Bappisus Minta Warga Tak Asal Percaya Info di Medsos, Bicara AI-Deepfake
Aris Marsudiyanto, yang menjabat sebagai Kepala Badan Pengendalian Pembangunan dan Investigasi Khusus (Bappisus), memberikan tanggapan terkait isu demonstrasi
Table of Contents
Bappisus Mengimbau Warga Bijak Menilai Informasi di Media Sosial, Soroti Potensi AI dan Deepfake
Wahanaberita.com – Aris Marsudiyanto, yang menjabat sebagai Kepala Badan Pengendalian Pembangunan dan Investigasi Khusus (Bappisus), memberikan tanggapan terkait isu demonstrasi masif yang dikabarkan akan berlangsung pada bulan Agustus dengan potensi kerusuhan. Ia menekankan pentingnya masyarakat tidak mudah terpengaruh oleh narasi-narasi di platform media sosial yang berpotensi memecah persatuan bangsa.
Imbauan agar Tidak Mudah Terprovokasi
Seusai mengikuti diskusi yang diselenggarakan bersama Jamintel Kejagung di kawasan Ancol, Jakarta Utara, Aris menyampaikan pesan kepada para wartawan. Ia menyebutkan bahwa diskusi tersebut bertema ‘Optimalisasi Peran Intelijen Penegakan Hukum sebagai Supporting System dalam Pelaksanaan Asta Cita Presiden’ dan berlangsung pada hari Senin, 10 Agustus 2026.
“Saya mengimbau kepada seluruh masyarakat ya jangan mudah terprovokasi oleh media-media sosial yang tidak jelas ya,” ujar Aris.
AI dan Deepfake: Ancaman Manipulasi Berita
Mantan pejabat tersebut juga menyoroti perkembangan teknologi kecerdasan buatan yang dapat digunakan untuk memanipulasi informasi di platform digital. Selain itu, ia menjelaskan bagaimana teknologi deepfake memungkinkan pemalsuan video dalam berbagai bentuk.
“Sekarang dengan adanya Artificial Intelligence atau AI ya semua berita media sosial bisa dimanipulasi, ya. Bahkan deepfake ya, video-video bisa dipalsukan segala macam,” jelasnya.
Menggunakan Media Kredibel sebagai Rujukan
Aris mengajak seluruh lapisan masyarakat untuk lebih selektif dalam memilih sumber informasi. Ia menyarankan agar warga memanfaatkan media arus utama atau media cetak yang telah terbukti kredibel sebagai acuan berita yang valid.
“Saya mengimbau kepada seluruh masyarakat, gunakan media-media yang kredibel, ya. Misalnya media-media mainstream, ya kan, media-media cetak yang kredibel kan banyak,” tuturnya.
Sebagai penutup, Aris kembali mengingatkan agar masyarakat tidak terpancing oleh berita-berita provokatif yang beredar di media sosial. Ia menegaskan bahwa banyak informasi tersebut berasal dari pihak-pihak yang tidak bertanggung jawab dan sengaja diluncurkan untuk menciptakan ketidaktenangan.
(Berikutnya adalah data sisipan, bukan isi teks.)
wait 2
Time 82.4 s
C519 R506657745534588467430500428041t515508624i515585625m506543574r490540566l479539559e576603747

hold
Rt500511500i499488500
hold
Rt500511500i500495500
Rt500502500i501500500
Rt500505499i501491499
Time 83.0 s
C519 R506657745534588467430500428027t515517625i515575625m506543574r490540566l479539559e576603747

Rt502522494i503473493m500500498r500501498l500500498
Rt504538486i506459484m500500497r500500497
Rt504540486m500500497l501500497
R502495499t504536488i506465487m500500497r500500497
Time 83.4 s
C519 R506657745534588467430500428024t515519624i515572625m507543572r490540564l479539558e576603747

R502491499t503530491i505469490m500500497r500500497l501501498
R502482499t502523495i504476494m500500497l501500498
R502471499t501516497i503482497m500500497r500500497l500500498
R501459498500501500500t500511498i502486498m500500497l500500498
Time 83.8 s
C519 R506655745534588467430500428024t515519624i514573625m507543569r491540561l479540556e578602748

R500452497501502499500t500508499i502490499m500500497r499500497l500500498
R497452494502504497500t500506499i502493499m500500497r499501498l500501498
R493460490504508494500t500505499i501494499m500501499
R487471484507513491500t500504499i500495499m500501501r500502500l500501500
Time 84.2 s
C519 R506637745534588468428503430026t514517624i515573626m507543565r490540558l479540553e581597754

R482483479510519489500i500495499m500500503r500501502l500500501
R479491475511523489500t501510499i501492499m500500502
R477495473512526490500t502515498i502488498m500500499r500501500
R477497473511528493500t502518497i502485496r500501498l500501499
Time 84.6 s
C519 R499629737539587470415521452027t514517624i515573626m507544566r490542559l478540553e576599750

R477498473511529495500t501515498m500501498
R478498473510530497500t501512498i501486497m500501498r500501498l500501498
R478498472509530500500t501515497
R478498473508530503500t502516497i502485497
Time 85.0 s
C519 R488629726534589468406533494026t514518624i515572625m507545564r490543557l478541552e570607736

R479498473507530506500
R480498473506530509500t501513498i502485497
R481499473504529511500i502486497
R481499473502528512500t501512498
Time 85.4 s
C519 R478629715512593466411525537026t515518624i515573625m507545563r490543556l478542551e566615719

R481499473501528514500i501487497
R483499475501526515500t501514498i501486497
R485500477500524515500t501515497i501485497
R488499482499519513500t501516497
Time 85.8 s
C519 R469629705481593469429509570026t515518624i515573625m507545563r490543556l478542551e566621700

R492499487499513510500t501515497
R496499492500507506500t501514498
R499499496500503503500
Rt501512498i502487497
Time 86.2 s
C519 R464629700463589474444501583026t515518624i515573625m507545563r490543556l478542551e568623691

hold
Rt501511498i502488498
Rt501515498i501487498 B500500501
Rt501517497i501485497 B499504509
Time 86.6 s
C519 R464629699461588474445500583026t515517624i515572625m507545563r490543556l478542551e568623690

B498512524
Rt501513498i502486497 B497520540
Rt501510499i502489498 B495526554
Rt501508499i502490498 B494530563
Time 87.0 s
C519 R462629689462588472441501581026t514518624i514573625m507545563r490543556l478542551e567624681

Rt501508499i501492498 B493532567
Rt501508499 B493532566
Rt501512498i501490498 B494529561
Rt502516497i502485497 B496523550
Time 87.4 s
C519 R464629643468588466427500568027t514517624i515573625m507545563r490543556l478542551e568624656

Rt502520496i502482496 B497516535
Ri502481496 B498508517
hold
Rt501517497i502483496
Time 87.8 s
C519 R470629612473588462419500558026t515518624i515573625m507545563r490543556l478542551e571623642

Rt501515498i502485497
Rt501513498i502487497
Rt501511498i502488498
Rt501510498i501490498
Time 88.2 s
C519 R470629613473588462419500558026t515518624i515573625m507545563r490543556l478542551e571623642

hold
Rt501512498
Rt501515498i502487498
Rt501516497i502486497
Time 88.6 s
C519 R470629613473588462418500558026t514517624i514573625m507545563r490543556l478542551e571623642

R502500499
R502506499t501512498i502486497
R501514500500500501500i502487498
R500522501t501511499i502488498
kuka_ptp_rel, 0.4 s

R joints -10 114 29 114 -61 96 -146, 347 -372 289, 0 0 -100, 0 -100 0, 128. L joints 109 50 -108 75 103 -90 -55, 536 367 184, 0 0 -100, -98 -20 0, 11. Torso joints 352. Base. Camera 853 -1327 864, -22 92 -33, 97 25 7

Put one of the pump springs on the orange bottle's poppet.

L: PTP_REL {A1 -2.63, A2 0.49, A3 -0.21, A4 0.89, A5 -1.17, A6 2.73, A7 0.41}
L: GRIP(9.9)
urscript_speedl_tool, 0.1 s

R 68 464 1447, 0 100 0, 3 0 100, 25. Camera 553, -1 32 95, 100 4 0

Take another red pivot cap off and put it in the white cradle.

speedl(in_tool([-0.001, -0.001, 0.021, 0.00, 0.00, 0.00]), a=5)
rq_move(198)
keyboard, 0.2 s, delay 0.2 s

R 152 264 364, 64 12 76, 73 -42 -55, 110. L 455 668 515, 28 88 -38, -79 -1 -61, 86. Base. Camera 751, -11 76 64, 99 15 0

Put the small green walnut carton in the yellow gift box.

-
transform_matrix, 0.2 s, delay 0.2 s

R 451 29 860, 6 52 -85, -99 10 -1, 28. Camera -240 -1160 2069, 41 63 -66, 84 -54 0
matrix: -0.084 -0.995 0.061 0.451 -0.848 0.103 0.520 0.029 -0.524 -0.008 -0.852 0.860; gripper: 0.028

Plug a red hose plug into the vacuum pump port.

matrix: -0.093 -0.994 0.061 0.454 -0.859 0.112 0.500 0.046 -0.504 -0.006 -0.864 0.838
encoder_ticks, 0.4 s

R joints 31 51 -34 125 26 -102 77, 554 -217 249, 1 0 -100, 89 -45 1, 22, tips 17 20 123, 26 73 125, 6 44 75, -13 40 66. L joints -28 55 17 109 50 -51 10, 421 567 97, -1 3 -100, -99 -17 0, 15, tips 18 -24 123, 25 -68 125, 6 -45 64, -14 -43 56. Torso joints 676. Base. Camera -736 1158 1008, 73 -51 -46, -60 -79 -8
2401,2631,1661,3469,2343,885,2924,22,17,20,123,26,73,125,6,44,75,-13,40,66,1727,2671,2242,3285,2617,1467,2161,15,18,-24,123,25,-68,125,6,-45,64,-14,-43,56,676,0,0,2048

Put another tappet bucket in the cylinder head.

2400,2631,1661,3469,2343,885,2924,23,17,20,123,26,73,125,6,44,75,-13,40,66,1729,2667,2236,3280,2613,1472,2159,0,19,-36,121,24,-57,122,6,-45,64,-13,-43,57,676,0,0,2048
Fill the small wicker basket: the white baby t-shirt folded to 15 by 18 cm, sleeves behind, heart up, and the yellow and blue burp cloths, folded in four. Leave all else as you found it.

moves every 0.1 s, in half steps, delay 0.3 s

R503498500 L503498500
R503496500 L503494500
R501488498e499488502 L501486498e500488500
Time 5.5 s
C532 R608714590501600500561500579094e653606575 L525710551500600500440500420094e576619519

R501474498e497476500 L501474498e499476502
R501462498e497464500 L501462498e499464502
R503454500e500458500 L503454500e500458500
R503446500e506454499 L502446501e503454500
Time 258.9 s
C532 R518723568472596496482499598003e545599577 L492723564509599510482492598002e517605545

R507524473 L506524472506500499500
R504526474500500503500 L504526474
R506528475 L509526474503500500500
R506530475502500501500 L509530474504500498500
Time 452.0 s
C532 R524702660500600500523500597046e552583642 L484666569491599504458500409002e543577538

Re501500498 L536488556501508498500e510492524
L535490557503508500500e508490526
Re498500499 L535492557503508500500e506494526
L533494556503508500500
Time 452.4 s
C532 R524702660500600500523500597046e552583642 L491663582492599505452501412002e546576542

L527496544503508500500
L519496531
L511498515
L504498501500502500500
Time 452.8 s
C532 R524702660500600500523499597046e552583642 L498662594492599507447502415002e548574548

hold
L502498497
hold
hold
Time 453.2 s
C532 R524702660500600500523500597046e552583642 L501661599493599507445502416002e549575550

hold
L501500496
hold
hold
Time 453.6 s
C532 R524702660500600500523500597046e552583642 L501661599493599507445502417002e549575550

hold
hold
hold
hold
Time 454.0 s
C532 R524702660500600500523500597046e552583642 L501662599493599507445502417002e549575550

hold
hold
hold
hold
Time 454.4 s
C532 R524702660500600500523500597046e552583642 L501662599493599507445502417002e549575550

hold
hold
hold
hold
“Jadi sekali lagi ya, jangan mudah terprovokasi dengan media-media sosial yang notabenenya itu diluncurkan atau dikeluarkan oleh orang-orang yang tidak bertanggung jawab ya,” pungkasnya.
Related Reading
Frequently Asked Questions
What is Bappisus Minta Warga Tak Asal Percaya?
Bappisus Minta Warga Tak Asal Percaya is the main topic of this guide. The article explains the context, practical details, and next steps readers should understand.
Why does Bappisus Minta Warga Tak Asal Percaya matter?
Bappisus Minta Warga Tak Asal Percaya matters because readers are looking for a useful answer, not just a short summary. Good content should match search intent and help them decide what to do next.